0

I have a pandas series, s1, and I want to make a new series, s2, by applying a function that takes two inputs to create one new value. This function would be applied to a 2-value window on s1. The resulting series, s2, should have one fewer value than s1. There are many ways to accomplish this but I'm looking for a way to do it very efficiently. This is on Linux and I'm currently running python 2.7 and 3.4 and pandas 15.2, though I can update pandas if that's necessary. Here's a simplification of my problem. My series consists of musical pitches represented as strings.

import pandas
s1 = pandas.Series(['C4', 'E-4', 'G4', 'A-4')

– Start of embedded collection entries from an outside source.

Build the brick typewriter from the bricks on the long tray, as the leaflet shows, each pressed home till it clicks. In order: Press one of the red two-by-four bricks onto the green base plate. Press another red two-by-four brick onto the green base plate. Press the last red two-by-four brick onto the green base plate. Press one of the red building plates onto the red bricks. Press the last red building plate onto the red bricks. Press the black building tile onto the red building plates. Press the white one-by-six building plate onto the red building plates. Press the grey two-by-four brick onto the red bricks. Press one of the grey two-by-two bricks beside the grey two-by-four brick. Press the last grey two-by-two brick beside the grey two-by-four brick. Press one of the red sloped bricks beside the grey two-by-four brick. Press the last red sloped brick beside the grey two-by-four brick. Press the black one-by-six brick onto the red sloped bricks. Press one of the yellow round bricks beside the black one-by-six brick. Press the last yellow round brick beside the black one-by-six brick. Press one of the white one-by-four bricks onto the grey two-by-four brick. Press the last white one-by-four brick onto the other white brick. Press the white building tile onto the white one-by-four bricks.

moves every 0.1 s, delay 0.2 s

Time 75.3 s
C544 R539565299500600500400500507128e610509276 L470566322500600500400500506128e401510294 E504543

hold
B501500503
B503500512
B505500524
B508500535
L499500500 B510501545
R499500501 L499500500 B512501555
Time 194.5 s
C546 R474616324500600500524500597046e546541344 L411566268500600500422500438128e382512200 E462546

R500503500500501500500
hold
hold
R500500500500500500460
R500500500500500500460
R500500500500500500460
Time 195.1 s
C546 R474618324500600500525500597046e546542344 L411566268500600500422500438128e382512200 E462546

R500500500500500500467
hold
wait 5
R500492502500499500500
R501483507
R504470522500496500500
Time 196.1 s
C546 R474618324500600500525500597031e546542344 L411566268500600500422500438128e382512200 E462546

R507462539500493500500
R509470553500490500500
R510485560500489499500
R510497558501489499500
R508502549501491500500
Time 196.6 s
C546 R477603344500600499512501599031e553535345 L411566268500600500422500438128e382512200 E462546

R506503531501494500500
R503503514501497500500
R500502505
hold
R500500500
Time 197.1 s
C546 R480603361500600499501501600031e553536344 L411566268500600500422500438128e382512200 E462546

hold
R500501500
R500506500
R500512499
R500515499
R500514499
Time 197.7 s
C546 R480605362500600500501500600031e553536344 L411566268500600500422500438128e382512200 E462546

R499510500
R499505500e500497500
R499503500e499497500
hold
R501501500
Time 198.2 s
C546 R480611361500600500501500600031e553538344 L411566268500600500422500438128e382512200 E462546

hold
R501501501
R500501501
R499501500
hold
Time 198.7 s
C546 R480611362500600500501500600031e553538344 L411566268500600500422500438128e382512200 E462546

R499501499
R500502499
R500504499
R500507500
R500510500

I'd like to use this function:

def interval_func(event1, event2):
    ev1 = music21.note.Note(event1)
    ev2 = music21.note.Note(event2)
    intrvl = music21.interval.Interval(ev1, ev2)
    return intrvl.name

On s1 and a shifted version of s1, to get the following series:

s2 = pandas.Series(['m3', 'M3', 'm2'])
Alex
  • 2,154
  • 3
  • 26
  • 49
  • 3
    Incorrect `apply` can take a user func or lambda and can take 0-N params, you need to define your problem better with raw data, code and desired output – EdChum Apr 14 '16 at 20:17

1 Answers1

1

In response to your edit, we could try and use a similar .rolling method, but pandas does not currently support non-numeric types in rolls.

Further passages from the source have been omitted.